Mr Lowry, for the plaintiff, pointed out
that on facts such as we have here the defendant’s fraud could not have been
discovered until after the tenancy had expired. It was only then that the
plaintiff could know that the defendant was not going to give up possession and
that what he had told her about having another house built for him elsewhere
was false. Mr Lowry submitted that it would be an unjustifiable exception to
the rule that fraud unravels everything if the statutory tenancy could survive
when the protected tenancy could not.
In my judgment, the submissions of Mr
Lowry are to be preferred. A statutory tenancy cannot arise unless there is a
protected tenancy from which it can spring. If the effect of the rescission of
the protected tenancy is, so far as practicable, to restore the parties to the
position that they would have been in had the tenancy not been granted, it
would seem to follow that the statutory tenancy ought to come to an end on the
rescission of the protected tenancy. Admittedly, the extinction of a statutory
right is different from the extinction of a contractual right. In deciding
whether there can be an extinction in the first category we must look at the
policy of the statute under which the right arises. The policy of the Rent Act
1977 is to protect those who have been contractual tenants. It is not to
protect someone who, having been deprived of his contractual tenancy, is
adjudged not to have been entitled to occupy the premises in the first place. I
therefore see no reason in principle why a statutory tenancy should survive the
rescission of a protected tenancy which has already expired. On this approach
no distinction is to be made between a rescission ordered on the ground of a
fraudulent misrepresentation by the tenant and one ordered, for example, on the
ground of a common mistake of fact.

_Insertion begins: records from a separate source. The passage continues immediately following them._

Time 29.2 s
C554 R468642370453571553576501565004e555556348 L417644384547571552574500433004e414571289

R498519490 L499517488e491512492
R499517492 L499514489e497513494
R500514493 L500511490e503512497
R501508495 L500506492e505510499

But if I were wrong in thinking that no
such distinction ought to be made, I would nevertheless hold that it cannot on
any footing be the policy of the 1977 Act that a statutory tenancy which has
sprung from a protected tenancy obtained by fraud should survive the rescission
of the protected tenancy. For these reasons I would decide the first question
in favour of the plaintiff.
The second and third questions must be
decided in like manner. In regard to the second question, Mr Naish sought to
argue that it was the plaintiff’s failure to serve a notice under Case 13 which
caused the defendant to remain in possession. That point is unarguable. The
remaining in possession and the consequential loss to the plaintiff of the
extra rent on holiday lettings were directly caused by the fraudulent
misrepresentation which procured the grant of the tenancy.

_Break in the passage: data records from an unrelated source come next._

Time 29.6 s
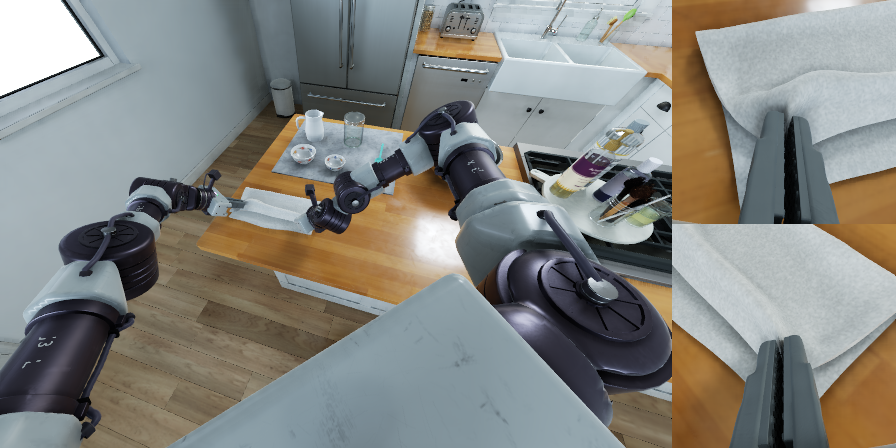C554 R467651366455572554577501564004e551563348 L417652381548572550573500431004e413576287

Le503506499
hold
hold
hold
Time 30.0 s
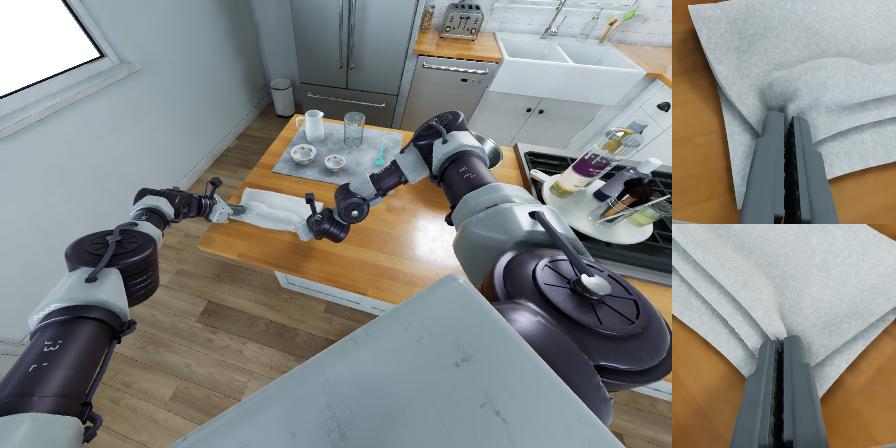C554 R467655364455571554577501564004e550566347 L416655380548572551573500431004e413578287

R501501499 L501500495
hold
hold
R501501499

As to the third question, it is true that
the learned recorder, instead of making no order as to the defendant’s costs up
to October 20 1989,102
might have ordered the plaintiff to pay his costs up to that date. However, I
cannot say that he erred in principle in not making such an order, particularly
when he had found that the plaintiff had had to go to the court only because of
the fraud of the defendant. In regard to the period after October 20 1989 Mr
Naish argued that, since the plaintiff had pursued the action on four different
bases, on only one of which she succeeded, there ought to have been an
apportionment of the costs between the successful and the unsuccessful claims.
Again that was a matter well within the recorder’s discretion and his decision
cannot be interfered with by this court.
Having decided all three questions in
favour of the plaintiff, I would dismiss this appeal accordingly.
NEILL and MUSTILL LJJ agreed and did
not add anything.
The appeal was dismissed with costs, not
to be enforced without the leave of the court; application for costs against
the Legal Aid Fund adjourned; application for leave to appeal to the House of
Lords refused; application for a stay of execution refused; liberty to apply.